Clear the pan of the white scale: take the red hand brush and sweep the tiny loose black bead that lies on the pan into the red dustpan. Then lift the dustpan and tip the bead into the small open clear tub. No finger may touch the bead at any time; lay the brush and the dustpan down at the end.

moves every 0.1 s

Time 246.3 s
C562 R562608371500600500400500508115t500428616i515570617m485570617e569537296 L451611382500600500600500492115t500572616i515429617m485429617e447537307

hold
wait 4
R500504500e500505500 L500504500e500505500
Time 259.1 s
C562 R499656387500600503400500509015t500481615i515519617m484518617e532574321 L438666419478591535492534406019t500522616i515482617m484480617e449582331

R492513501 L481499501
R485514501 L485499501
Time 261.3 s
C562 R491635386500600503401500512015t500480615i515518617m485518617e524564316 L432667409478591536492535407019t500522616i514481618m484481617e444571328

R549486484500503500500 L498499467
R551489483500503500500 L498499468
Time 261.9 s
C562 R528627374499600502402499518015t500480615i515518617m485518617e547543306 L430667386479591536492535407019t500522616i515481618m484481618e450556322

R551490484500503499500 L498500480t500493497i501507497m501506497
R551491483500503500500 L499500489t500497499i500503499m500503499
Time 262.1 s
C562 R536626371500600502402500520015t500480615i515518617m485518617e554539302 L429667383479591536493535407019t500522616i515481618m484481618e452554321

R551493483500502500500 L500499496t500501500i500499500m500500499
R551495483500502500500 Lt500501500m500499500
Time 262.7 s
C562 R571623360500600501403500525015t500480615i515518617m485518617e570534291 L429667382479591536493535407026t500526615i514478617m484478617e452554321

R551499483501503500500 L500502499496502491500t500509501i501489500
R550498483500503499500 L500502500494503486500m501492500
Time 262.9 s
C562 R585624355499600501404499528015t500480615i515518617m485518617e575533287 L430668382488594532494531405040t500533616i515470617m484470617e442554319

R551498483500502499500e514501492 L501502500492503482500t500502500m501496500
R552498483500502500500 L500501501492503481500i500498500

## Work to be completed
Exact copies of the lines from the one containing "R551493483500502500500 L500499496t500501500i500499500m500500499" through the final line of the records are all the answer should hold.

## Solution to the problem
R551493483500502500500 L500499496t500501500i500499500m500500499
R551495483500502500500 Lt500501500m500499500
Time 262.7 s
C562 R571623360500600501403500525015t500480615i515518617m485518617e570534291 L429667382479591536493535407026t500526615i514478617m484478617e452554321

R551499483501503500500 L500502499496502491500t500509501i501489500
R550498483500503499500 L500502500494503486500m501492500
Time 262.9 s
C562 R585624355499600501404499528015t500480615i515518617m485518617e575533287 L430668382488594532494531405040t500533616i515470617m484470617e442554319

R551498483500502499500e514501492 L501502500492503482500t500502500m501496500
R552498483500502500500 L500501501492503481500i500498500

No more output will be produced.